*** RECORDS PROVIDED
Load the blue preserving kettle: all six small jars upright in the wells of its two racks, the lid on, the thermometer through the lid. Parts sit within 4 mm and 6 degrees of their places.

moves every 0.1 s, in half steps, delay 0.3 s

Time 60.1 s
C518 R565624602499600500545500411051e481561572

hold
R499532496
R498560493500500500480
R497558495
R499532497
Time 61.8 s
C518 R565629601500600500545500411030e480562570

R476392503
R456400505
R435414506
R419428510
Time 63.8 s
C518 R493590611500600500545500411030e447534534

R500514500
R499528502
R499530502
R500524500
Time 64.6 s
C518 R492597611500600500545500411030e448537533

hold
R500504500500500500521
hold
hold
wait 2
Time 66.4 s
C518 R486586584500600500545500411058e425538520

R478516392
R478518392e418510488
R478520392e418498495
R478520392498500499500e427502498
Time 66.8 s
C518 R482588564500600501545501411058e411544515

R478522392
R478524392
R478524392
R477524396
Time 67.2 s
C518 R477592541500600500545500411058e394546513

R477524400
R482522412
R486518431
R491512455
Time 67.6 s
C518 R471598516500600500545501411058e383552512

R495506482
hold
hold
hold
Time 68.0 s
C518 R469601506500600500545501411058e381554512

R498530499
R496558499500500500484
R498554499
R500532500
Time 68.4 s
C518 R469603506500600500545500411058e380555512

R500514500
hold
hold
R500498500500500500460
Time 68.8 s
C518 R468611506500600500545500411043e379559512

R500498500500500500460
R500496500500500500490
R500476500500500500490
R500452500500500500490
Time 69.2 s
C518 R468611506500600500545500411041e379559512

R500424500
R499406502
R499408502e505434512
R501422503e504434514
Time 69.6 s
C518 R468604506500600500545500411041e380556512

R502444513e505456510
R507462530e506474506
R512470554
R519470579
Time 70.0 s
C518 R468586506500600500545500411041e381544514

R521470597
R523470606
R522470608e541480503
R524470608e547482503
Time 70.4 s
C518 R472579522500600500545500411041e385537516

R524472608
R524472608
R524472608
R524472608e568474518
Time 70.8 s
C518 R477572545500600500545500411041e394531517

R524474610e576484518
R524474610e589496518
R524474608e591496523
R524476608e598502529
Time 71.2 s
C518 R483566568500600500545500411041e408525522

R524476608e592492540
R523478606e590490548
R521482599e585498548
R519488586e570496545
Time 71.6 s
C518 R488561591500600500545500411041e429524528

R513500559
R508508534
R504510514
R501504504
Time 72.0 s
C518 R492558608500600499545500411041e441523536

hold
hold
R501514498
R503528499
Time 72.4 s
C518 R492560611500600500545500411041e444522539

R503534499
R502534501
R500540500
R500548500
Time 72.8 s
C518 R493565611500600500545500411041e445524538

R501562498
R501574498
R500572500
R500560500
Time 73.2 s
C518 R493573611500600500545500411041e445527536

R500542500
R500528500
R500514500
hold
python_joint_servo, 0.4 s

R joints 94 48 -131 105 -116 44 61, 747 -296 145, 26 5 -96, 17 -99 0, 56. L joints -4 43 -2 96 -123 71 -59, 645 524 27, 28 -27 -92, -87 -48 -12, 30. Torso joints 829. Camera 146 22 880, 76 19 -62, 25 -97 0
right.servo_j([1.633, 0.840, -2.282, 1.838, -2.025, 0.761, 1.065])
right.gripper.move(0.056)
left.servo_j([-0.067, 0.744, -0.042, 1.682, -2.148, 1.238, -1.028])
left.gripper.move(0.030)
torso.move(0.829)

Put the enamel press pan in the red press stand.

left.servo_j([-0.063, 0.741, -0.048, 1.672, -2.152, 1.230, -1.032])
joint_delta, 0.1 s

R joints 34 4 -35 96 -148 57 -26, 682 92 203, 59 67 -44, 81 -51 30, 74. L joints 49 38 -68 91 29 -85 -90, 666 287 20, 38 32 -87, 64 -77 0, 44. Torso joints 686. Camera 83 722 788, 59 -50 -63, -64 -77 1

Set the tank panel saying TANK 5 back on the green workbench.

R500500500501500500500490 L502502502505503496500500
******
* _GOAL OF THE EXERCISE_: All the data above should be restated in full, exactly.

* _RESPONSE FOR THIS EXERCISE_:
Load the blue preserving kettle: all six small jars upright in the wells of its two racks, the lid on, the thermometer through the lid. Parts sit within 4 mm and 6 degrees of their places.

moves every 0.1 s, in half steps, delay 0.3 s

Time 60.1 s
C518 R565624602499600500545500411051e481561572

hold
R499532496
R498560493500500500480
R497558495
R499532497
Time 61.8 s
C518 R565629601500600500545500411030e480562570

R476392503
R456400505
R435414506
R419428510
Time 63.8 s
C518 R493590611500600500545500411030e447534534

R500514500
R499528502
R499530502
R500524500
Time 64.6 s
C518 R492597611500600500545500411030e448537533

hold
R500504500500500500521
hold
hold
wait 2
Time 66.4 s
C518 R486586584500600500545500411058e425538520

R478516392
R478518392e418510488
R478520392e418498495
R478520392498500499500e427502498
Time 66.8 s
C518 R482588564500600501545501411058e411544515

R478522392
R478524392
R478524392
R477524396
Time 67.2 s
C518 R477592541500600500545500411058e394546513

R477524400
R482522412
R486518431
R491512455
Time 67.6 s
C518 R471598516500600500545501411058e383552512

R495506482
hold
hold
hold
Time 68.0 s
C518 R469601506500600500545501411058e381554512

R498530499
R496558499500500500484
R498554499
R500532500
Time 68.4 s
C518 R469603506500600500545500411058e380555512

R500514500
hold
hold
R500498500500500500460
Time 68.8 s
C518 R468611506500600500545500411043e379559512

R500498500500500500460
R500496500500500500490
R500476500500500500490
R500452500500500500490
Time 69.2 s
C518 R468611506500600500545500411041e379559512

R500424500
R499406502
R499408502e505434512
R501422503e504434514
Time 69.6 s
C518 R468604506500600500545500411041e380556512

R502444513e505456510
R507462530e506474506
R512470554
R519470579
Time 70.0 s
C518 R468586506500600500545500411041e381544514

R521470597
R523470606
R522470608e541480503
R524470608e547482503
Time 70.4 s
C518 R472579522500600500545500411041e385537516

R524472608
R524472608
R524472608
R524472608e568474518
Time 70.8 s
C518 R477572545500600500545500411041e394531517

R524474610e576484518
R524474610e589496518
R524474608e591496523
R524476608e598502529
Time 71.2 s
C518 R483566568500600500545500411041e408525522

R524476608e592492540
R523478606e590490548
R521482599e585498548
R519488586e570496545
Time 71.6 s
C518 R488561591500600500545500411041e429524528

R513500559
R508508534
R504510514
R501504504
Time 72.0 s
C518 R492558608500600499545500411041e441523536

hold
hold
R501514498
R503528499
Time 72.4 s
C518 R492560611500600500545500411041e444522539

R503534499
R502534501
R500540500
R500548500
Time 72.8 s
C518 R493565611500600500545500411041e445524538

R501562498
R501574498
R500572500
R500560500
Time 73.2 s
C518 R493573611500600500545500411041e445527536

R500542500
R500528500
R500514500
hold
python_joint_servo, 0.4 s

R joints 94 48 -131 105 -116 44 61, 747 -296 145, 26 5 -96, 17 -99 0, 56. L joints -4 43 -2 96 -123 71 -59, 645 524 27, 28 -27 -92, -87 -48 -12, 30. Torso joints 829. Camera 146 22 880, 76 19 -62, 25 -97 0
right.servo_j([1.633, 0.840, -2.282, 1.838, -2.025, 0.761, 1.065])
right.gripper.move(0.056)
left.servo_j([-0.067, 0.744, -0.042, 1.682, -2.148, 1.238, -1.028])
left.gripper.move(0.030)
torso.move(0.829)

Put the enamel press pan in the red press stand.

left.servo_j([-0.063, 0.741, -0.048, 1.672, -2.152, 1.230, -1.032])
joint_delta, 0.1 s

R joints 34 4 -35 96 -148 57 -26, 682 92 203, 59 67 -44, 81 -51 30, 74. L joints 49 38 -68 91 29 -85 -90, 666 287 20, 38 32 -87, 64 -77 0, 44. Torso joints 686. Camera 83 722 788, 59 -50 -63, -64 -77 1

Set the tank panel saying TANK 5 back on the green workbench.

R500500500501500500500490 L502502502505503496500500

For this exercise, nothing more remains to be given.